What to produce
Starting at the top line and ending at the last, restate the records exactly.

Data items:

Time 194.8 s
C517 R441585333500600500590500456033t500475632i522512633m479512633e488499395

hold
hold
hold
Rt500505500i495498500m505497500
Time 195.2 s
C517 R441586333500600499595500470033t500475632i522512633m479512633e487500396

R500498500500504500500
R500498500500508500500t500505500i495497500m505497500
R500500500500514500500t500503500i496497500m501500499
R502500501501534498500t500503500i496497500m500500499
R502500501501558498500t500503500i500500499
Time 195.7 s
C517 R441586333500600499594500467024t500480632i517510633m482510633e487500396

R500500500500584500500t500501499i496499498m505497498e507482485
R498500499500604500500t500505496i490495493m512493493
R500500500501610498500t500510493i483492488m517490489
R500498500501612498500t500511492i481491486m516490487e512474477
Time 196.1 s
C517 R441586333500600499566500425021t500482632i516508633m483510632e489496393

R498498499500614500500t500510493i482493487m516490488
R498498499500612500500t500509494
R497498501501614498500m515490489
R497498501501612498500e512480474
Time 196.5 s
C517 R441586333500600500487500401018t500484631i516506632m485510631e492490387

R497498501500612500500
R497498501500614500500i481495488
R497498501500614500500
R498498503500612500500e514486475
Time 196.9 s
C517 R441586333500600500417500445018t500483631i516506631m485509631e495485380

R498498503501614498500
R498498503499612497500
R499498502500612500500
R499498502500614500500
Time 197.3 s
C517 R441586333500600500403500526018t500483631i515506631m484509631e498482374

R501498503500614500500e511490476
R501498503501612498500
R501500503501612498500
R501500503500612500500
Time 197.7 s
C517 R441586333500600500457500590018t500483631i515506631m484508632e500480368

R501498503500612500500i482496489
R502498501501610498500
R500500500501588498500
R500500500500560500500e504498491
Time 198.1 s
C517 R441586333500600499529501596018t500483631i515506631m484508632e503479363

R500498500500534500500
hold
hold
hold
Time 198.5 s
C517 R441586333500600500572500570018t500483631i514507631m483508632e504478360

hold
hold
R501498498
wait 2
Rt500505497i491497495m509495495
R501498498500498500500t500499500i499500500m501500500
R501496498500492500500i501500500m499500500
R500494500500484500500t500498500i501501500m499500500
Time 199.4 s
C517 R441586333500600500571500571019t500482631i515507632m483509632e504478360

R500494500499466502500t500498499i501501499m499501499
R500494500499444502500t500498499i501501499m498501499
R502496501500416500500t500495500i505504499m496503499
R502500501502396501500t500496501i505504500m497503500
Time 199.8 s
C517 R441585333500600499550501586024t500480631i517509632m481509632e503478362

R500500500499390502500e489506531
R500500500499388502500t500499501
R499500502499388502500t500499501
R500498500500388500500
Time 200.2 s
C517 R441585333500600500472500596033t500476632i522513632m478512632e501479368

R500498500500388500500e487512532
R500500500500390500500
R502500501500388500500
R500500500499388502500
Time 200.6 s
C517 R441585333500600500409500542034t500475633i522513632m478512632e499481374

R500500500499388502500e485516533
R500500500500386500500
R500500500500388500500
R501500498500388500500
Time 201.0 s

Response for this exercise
Time 194.8 s
C517 R441585333500600500590500456033t500475632i522512633m479512633e488499395

hold
hold
hold
Rt500505500i495498500m505497500
Time 195.2 s
C517 R441586333500600499595500470033t500475632i522512633m479512633e487500396

R500498500500504500500
R500498500500508500500t500505500i495497500m505497500
R500500500500514500500t500503500i496497500m501500499
R502500501501534498500t500503500i496497500m500500499
R502500501501558498500t500503500i500500499
Time 195.7 s
C517 R441586333500600499594500467024t500480632i517510633m482510633e487500396

R500500500500584500500t500501499i496499498m505497498e507482485
R498500499500604500500t500505496i490495493m512493493
R500500500501610498500t500510493i483492488m517490489
R500498500501612498500t500511492i481491486m516490487e512474477
Time 196.1 s
C517 R441586333500600499566500425021t500482632i516508633m483510632e489496393

R498498499500614500500t500510493i482493487m516490488
R498498499500612500500t500509494
R497498501501614498500m515490489
R497498501501612498500e512480474
Time 196.5 s
C517 R441586333500600500487500401018t500484631i516506632m485510631e492490387

R497498501500612500500
R497498501500614500500i481495488
R497498501500614500500
R498498503500612500500e514486475
Time 196.9 s
C517 R441586333500600500417500445018t500483631i516506631m485509631e495485380

R498498503501614498500
R498498503499612497500
R499498502500612500500
R499498502500614500500
Time 197.3 s
C517 R441586333500600500403500526018t500483631i515506631m484509631e498482374

R501498503500614500500e511490476
R501498503501612498500
R501500503501612498500
R501500503500612500500
Time 197.7 s
C517 R441586333500600500457500590018t500483631i515506631m484508632e500480368

R501498503500612500500i482496489
R502498501501610498500
R500500500501588498500
R500500500500560500500e504498491
Time 198.1 s
C517 R441586333500600499529501596018t500483631i515506631m484508632e503479363

R500498500500534500500
hold
hold
hold
Time 198.5 s
C517 R441586333500600500572500570018t500483631i514507631m483508632e504478360

hold
hold
R501498498
wait 2
Rt500505497i491497495m509495495
R501498498500498500500t500499500i499500500m501500500
R501496498500492500500i501500500m499500500
R500494500500484500500t500498500i501501500m499500500
Time 199.4 s
C517 R441586333500600500571500571019t500482631i515507632m483509632e504478360

R500494500499466502500t500498499i501501499m499501499
R500494500499444502500t500498499i501501499m498501499
R502496501500416500500t500495500i505504499m496503499
R502500501502396501500t500496501i505504500m497503500
Time 199.8 s
C517 R441585333500600499550501586024t500480631i517509632m481509632e503478362

R500500500499390502500e489506531
R500500500499388502500t500499501
R499500502499388502500t500499501
R500498500500388500500
Time 200.2 s
C517 R441585333500600500472500596033t500476632i522513632m478512632e501479368

R500498500500388500500e487512532
R500500500500390500500
R502500501500388500500
R500500500499388502500
Time 200.6 s
C517 R441585333500600500409500542034t500475633i522513632m478512632e499481374

R500500500499388502500e485516533
R500500500500386500500
R500500500500388500500
R501500498500388500500
Time 201.0 s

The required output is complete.